The biggest inquiry ever launched into child sex abuse in Britain has been launched by the government following the Jimmy Savile and Rolf Harris cases and claims that a Westminster paedophile ring was covered up.

Home secretary Theresa May announced that the head of the National Society for the Prevention of Cruelty to Children (NSPCC), Peter Wanless, would immediately start a full-scale investigation into how her predecessors dealt with the original "missing dossier," alleging a paedophile ring in politics in the 1980s.

That dossier is said to include "explosive" allegations and name senior politicians from the time as being involved in abuse and MPs want political party whips to reveal any information they might have about their own MPs.

That inquiry will also look at whether the infamous Paedophile Information Exchange (PIE) was in any way funded by Whitehall grants.
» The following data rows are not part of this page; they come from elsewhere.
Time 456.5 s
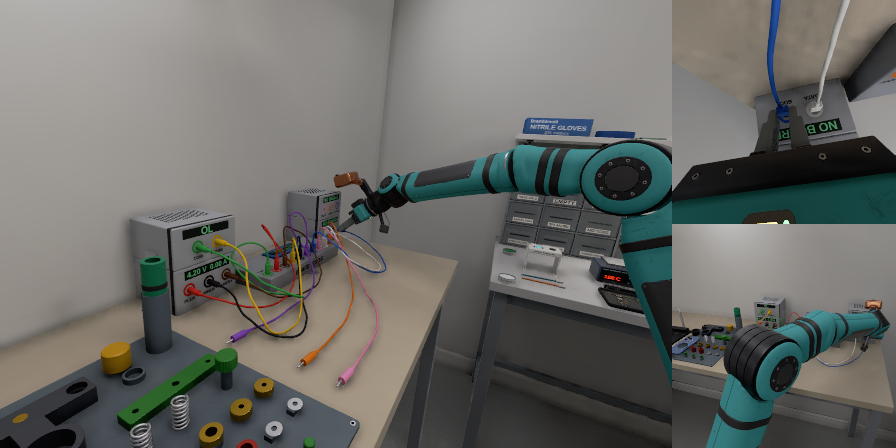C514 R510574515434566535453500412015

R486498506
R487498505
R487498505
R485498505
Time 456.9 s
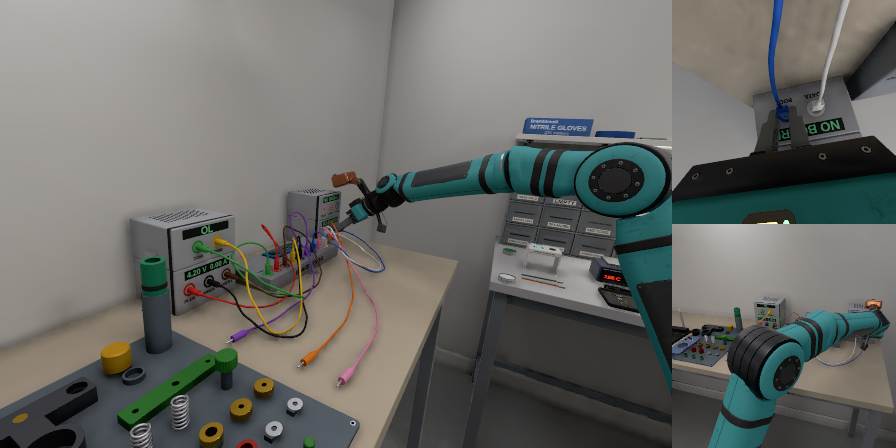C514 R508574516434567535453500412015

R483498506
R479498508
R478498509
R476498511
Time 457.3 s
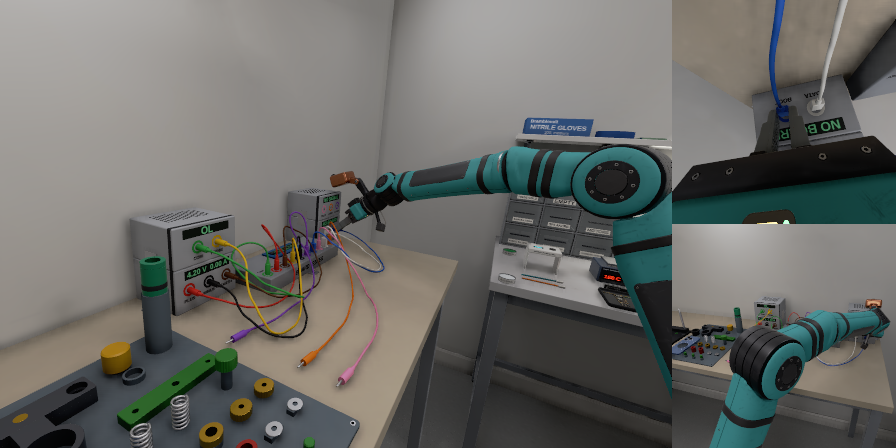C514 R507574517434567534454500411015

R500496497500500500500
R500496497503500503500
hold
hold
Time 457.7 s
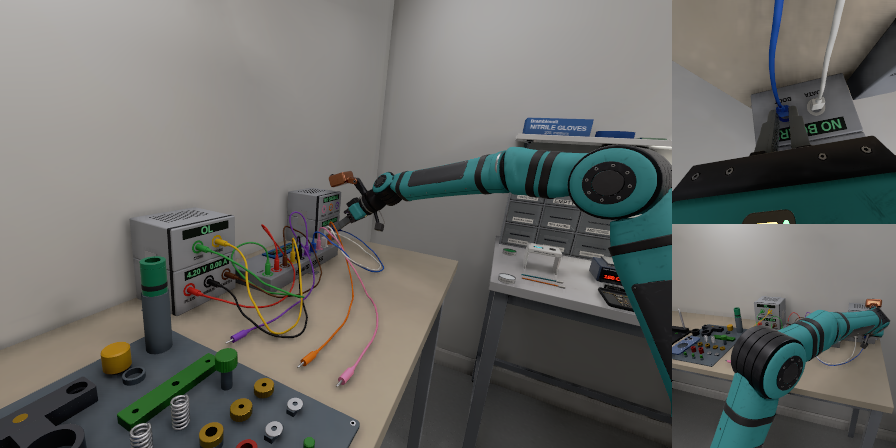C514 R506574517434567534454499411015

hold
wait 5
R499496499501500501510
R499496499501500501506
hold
It will report to her and the director of public prosecutions within eight to 10 weeks. An earlier inquiry found no evidence of such funding.

I want to be clear that the inquiry panel will have access to all the government papers, reviews and reports it needs. Subject to the constraints imposed by any criminal investigations, it will be free to call witnesses from organisations in the public sector, private sector and wider civil society.
- Theresa May

A second, more wide-ranging independent inquiry would be created with a panel of experts to look at the state's duty of care to victims of abuse, which will be turned into a full public inquiry if deemed necessary.

That wider inquiry echoes the Hillsborough-style probe urged by Labour MPs but initially resisted by the government.

It will look at bodies including the BBC and the NHS and possibly even the Church, and is unlikely to report before the 2015 general election but will update MPs before then.

May said her aim was to ensure ongoing police investigations were not jeopardised, that there must be the maximum transparency and that previous failures should be identified - and lessons learned.

"I want to be clear that the inquiry panel will have access to all the government papers, reviews and reports it needs. Subject to the constraints imposed by any criminal investigations, it will be free to call witnesses from organisations in the public sector, private sector and wider civil society," she told MPs.

Earlier, prime minister David Cameron had expressed his determination to get to the bottom of all the latest allegations and that no stone would be left unturned.

Ministers have been under immense pressure to act in the wake of claims by MPs that senior political figures were abusers and involved in a paedophile ring operating "in and around Westminster" in the 1980s.

A dossier presented to then-Home Secretary Leon Brittan by former Tory MP Geoffrey Dickens was viewed at the time, with elements passed to the police, but no action ever followed.

Much of that documentation has since gone missing and added to allegations of an establishment cover-up to protect senior politicians.

Brittan has insisted he followed all the proper procedures but Labour's Simon Danczuk recently told a Commons committee that politics was "the last bastion of child abuse deniers".

He helped expose the abuse by former Liberal MP Cyril Smith and, along with Labour's Tom Watson, has been in the forefront of demanding a full Hillsborough-style inquiry.

Ministers originally ruled that out on the grounds it might interfere with ongoing police investigations, but May confirmed she had been persuaded to change her mind.

Danczuk welcomed the inquiry and repeated his view there had been an informal, organised paedophile ring in Westminster which included senior politicians, some of whom were still around today.